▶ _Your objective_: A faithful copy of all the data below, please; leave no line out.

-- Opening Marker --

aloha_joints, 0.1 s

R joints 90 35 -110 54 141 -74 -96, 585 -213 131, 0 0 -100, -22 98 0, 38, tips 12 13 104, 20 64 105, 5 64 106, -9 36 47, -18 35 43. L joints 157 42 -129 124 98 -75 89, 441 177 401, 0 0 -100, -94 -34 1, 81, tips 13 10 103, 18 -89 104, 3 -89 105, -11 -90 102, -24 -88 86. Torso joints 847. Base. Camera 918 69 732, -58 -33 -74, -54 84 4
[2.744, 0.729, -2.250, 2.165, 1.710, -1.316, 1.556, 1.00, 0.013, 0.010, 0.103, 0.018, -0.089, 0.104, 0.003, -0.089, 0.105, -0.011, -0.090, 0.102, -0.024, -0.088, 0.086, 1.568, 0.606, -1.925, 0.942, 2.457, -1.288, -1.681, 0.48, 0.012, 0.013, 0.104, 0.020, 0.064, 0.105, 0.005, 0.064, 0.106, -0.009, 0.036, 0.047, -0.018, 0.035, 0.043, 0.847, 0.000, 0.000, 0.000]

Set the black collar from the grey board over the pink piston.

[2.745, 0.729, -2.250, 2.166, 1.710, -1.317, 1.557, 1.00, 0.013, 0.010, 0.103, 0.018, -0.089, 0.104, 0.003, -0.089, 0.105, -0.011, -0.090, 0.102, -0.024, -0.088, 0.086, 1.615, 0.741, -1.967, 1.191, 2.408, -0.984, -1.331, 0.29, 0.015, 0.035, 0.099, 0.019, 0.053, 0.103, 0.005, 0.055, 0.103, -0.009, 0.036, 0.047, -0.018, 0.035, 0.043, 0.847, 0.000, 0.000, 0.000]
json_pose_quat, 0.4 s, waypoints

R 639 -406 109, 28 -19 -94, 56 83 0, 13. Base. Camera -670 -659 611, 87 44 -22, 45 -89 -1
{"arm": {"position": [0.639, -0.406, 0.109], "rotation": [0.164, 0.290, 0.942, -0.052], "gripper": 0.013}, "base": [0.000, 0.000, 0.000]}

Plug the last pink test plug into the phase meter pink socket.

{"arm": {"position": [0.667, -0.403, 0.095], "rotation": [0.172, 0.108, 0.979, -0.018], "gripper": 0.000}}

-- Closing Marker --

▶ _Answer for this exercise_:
aloha_joints, 0.1 s

R joints 90 35 -110 54 141 -74 -96, 585 -213 131, 0 0 -100, -22 98 0, 38, tips 12 13 104, 20 64 105, 5 64 106, -9 36 47, -18 35 43. L joints 157 42 -129 124 98 -75 89, 441 177 401, 0 0 -100, -94 -34 1, 81, tips 13 10 103, 18 -89 104, 3 -89 105, -11 -90 102, -24 -88 86. Torso joints 847. Base. Camera 918 69 732, -58 -33 -74, -54 84 4
[2.744, 0.729, -2.250, 2.165, 1.710, -1.316, 1.556, 1.00, 0.013, 0.010, 0.103, 0.018, -0.089, 0.104, 0.003, -0.089, 0.105, -0.011, -0.090, 0.102, -0.024, -0.088, 0.086, 1.568, 0.606, -1.925, 0.942, 2.457, -1.288, -1.681, 0.48, 0.012, 0.013, 0.104, 0.020, 0.064, 0.105, 0.005, 0.064, 0.106, -0.009, 0.036, 0.047, -0.018, 0.035, 0.043, 0.847, 0.000, 0.000, 0.000]

Set the black collar from the grey board over the pink piston.

[2.745, 0.729, -2.250, 2.166, 1.710, -1.317, 1.557, 1.00, 0.013, 0.010, 0.103, 0.018, -0.089, 0.104, 0.003, -0.089, 0.105, -0.011, -0.090, 0.102, -0.024, -0.088, 0.086, 1.615, 0.741, -1.967, 1.191, 2.408, -0.984, -1.331, 0.29, 0.015, 0.035, 0.099, 0.019, 0.053, 0.103, 0.005, 0.055, 0.103, -0.009, 0.036, 0.047, -0.018, 0.035, 0.043, 0.847, 0.000, 0.000, 0.000]
json_pose_quat, 0.4 s, waypoints

R 639 -406 109, 28 -19 -94, 56 83 0, 13. Base. Camera -670 -659 611, 87 44 -22, 45 -89 -1
{"arm": {"position": [0.639, -0.406, 0.109], "rotation": [0.164, 0.290, 0.942, -0.052], "gripper": 0.013}, "base": [0.000, 0.000, 0.000]}

Plug the last pink test plug into the phase meter pink socket.

{"arm": {"position": [0.667, -0.403, 0.095], "rotation": [0.172, 0.108, 0.979, -0.018], "gripper": 0.000}}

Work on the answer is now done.